The interaction with other players seems to be where the excitement is. I've received many private messages asking me to join various alliances and offering me substantial amounts of game money to do so. The alliances have their own off-site forums where members plot and plan. I haven't joined one yet. Some of them require oaths and initiation processes. One of them even has a code of honor.

The players have built their own world on top of the game. The game itself seems a bit tedious at this point, collect taxes once a turn (day), buy some soldiers, land, or infrastructure and read your messages. I've invested less than an hour into the game soI'm sure I don't understand it fully but I my suspicion is that the players stay with the game because it provides a context for interesting interactions.

Cybernation.net is not a "serious game," which is what we will be doing. However, it is a popular example of computer simulation gaming. Since I'm reading up on game design theory it is helpful to get to know games that have commonalities with our expected project.

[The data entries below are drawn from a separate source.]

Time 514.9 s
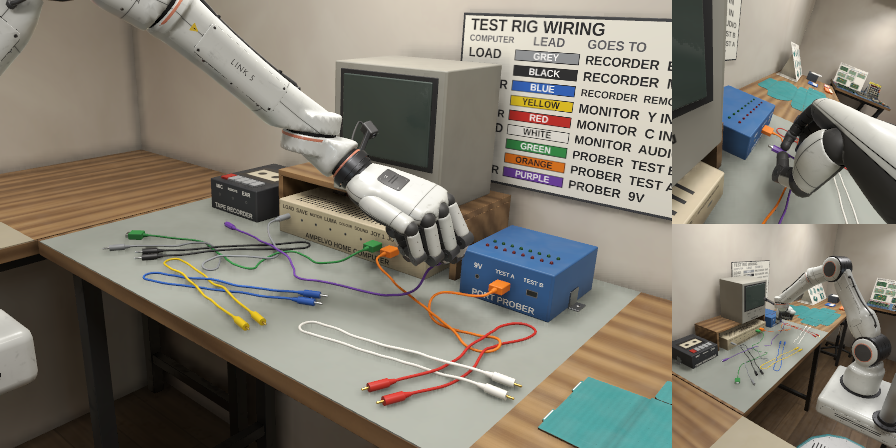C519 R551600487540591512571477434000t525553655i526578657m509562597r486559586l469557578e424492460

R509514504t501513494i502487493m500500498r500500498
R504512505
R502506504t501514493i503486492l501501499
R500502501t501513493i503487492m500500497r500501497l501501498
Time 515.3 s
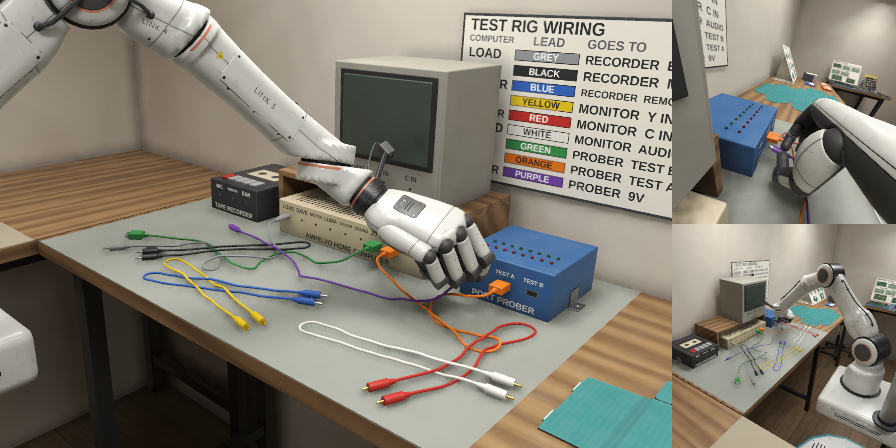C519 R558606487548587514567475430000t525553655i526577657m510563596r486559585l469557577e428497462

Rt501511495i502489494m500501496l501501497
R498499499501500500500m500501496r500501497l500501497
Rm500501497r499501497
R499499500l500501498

Thursday, September 6, 2007

Military Simulations

The Pentagon's Sentient World Simulation (SWS) will simulate the entire earth for the purpose of testing psychological operations. The simulation goes down to the level of individual persons, represented by billions of nodes.

...
SWS also replicates financial institutions, utilities, media outlets, and street corner shops. By applying theories of economics and human psychology, its developers believe they can predict how individuals and mobs will respond to various stressors.
...
- http://www.theregister.co.uk/2007/06/23/sentient_worlds/
My technical concern with this project would be the complexity. Errors accumulate within assumptions for models. A small error at a sensitive point in a model can seriously impact the outcome of a model run. Serious errors that generate ridiculous outcomes actually aren't so bad; the model is off and it appears to be off. What's worse is a not so serious error, one that leads to a plausible outcome from the model. In that case the model is off but it appears to be on. At high degrees of complexity the object interactions are so numerous that it is almost impossible to know if all of them went as the system designer intended.

Other links:

http://www.purdue.edu/acsl/abstract/march10_06.html

https://www.dmso.mil/public/dmsc_presentations/Cerri_JFCOM

http://en.wikipedia.org/wiki/Synthetic_Environment_for_Analysis_and_Simulations



Here is an older (2001), general information article on the use of simulation games in training military personnel at all levels. The article mentioned a book about the history of video games called Joystick Nation that sounds like it may be worth a look.

Introduction

I'm here to post information on computer based simulation gaming. My primary interest is in simulations designed to aid in decision making, although simulations designed purely for entertainment such as The Sims may also be covered at times.